Size reduction and radiation pattern shaping of multi-fed DCC slot antennas used in conformal microwave array hyperthermia applicators

摘要

The use of conformal antenna array in the treatment of superficial diseases can significantly increase patient comfort while enhancing the local control of large treatment area with irregular shapes. Originally a regular square multi-fed slot antenna (Dual Concentric Conductor - DCC) was proposed as basic unit cell of the array. The square DCC works well when the outline of the treatment area is rectangular such as in the main chest or back area but is not suitable to outline diseases spreading along the armpit and neck area. In addition as the area of the patch increases, the overall power density decreases affecting the efficiency and thus the ability to deliver the necessary thermal dose with medium power amplifier (<50W). A large number of small efficient antennas is preferable as the disease is more accurately contoured and the lower power requirement for the amplifiers correlates with system reliability, durability, linearity and overall reduced cost.

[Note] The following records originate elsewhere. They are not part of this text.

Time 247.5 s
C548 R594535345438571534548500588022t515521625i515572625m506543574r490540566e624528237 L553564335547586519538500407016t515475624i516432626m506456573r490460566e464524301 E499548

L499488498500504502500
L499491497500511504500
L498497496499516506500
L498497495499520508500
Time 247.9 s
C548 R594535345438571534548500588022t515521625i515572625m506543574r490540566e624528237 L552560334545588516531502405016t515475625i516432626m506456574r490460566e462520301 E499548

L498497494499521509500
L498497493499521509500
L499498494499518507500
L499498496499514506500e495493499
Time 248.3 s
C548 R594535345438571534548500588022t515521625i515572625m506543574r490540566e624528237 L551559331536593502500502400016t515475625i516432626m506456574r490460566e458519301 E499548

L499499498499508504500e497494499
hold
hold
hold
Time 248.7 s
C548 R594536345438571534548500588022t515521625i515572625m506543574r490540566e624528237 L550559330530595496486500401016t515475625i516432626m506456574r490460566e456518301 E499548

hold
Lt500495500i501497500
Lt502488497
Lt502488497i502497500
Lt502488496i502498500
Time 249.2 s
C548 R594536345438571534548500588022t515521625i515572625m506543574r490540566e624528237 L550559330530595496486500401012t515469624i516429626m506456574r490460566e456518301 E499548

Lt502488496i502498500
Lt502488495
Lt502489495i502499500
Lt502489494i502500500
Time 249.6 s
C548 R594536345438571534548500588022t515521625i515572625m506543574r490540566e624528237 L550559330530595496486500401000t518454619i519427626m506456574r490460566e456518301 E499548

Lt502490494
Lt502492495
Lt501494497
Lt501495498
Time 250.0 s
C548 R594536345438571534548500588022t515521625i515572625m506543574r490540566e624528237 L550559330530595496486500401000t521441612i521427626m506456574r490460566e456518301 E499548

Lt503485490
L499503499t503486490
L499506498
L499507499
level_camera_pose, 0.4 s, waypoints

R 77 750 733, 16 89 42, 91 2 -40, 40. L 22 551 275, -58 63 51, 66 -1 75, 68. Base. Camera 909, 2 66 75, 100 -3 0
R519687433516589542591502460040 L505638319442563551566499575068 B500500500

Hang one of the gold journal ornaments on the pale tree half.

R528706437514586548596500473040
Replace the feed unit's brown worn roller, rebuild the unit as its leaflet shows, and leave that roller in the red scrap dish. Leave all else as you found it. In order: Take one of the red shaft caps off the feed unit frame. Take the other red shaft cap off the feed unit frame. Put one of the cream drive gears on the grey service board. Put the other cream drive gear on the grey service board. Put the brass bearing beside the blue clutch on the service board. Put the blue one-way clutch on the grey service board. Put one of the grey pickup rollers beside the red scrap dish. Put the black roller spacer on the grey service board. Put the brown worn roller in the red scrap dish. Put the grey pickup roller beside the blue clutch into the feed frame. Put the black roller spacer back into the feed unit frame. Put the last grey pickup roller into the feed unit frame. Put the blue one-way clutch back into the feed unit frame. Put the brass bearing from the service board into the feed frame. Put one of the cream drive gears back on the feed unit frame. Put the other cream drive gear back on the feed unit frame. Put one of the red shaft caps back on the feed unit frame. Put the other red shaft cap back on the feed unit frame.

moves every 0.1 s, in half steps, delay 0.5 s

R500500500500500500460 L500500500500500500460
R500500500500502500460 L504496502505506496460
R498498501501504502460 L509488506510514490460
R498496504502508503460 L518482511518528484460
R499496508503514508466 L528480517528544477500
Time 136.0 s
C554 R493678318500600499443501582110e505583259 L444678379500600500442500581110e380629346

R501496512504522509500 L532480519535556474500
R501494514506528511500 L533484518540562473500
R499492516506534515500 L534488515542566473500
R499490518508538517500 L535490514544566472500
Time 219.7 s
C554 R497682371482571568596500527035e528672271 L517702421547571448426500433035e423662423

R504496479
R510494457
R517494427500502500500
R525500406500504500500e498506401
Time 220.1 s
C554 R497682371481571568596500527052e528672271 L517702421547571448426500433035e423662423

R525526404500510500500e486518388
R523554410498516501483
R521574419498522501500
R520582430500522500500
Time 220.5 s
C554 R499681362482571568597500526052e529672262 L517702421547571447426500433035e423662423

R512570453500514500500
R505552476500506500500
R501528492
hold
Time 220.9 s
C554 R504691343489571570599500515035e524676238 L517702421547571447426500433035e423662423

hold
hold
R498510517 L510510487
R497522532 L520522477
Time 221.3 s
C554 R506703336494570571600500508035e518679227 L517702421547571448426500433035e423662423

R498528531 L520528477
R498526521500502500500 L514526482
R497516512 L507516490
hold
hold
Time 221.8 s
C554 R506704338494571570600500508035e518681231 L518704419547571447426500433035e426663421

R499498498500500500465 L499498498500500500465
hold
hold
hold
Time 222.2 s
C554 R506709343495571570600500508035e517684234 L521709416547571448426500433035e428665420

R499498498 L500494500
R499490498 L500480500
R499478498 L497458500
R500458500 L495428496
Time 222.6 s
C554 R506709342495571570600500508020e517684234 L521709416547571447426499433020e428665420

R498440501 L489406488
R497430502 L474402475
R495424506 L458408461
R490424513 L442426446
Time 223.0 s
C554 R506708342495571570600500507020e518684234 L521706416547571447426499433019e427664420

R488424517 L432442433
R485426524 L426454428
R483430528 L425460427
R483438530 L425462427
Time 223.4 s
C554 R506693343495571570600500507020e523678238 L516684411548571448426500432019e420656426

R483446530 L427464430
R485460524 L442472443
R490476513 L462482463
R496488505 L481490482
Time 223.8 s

For such reason we developed a set of design rules for multi-fed slot antennas with irregular contours and we implemented a design that reduce the area while increasing the perimeter of the slot, thus increasing the antenna efficiency and the power density. The simulation performed with several commercial packages (Ansoft HFSS, Imst Empire, SemcadX and CST Microwave Studio) show that the size reducing method can be applied to several shapes and for different frequencies. The SAR measurements of several DCCs are performed using an in-house high resolution scanning system with tumor equivalent liquid phantom both at 915 MHz for superficial hyperthermia systems in US) and 433 MHz (Europe). The experimental results are compared with the expected theoretical predictions and both simulated and measured patterns of single antennas of various size and shapes are then summed in various combinations using Matlab to show possible treatment irregular contours of complex diseases. The local control is expected to significantly improve while maintaining the patient comfort.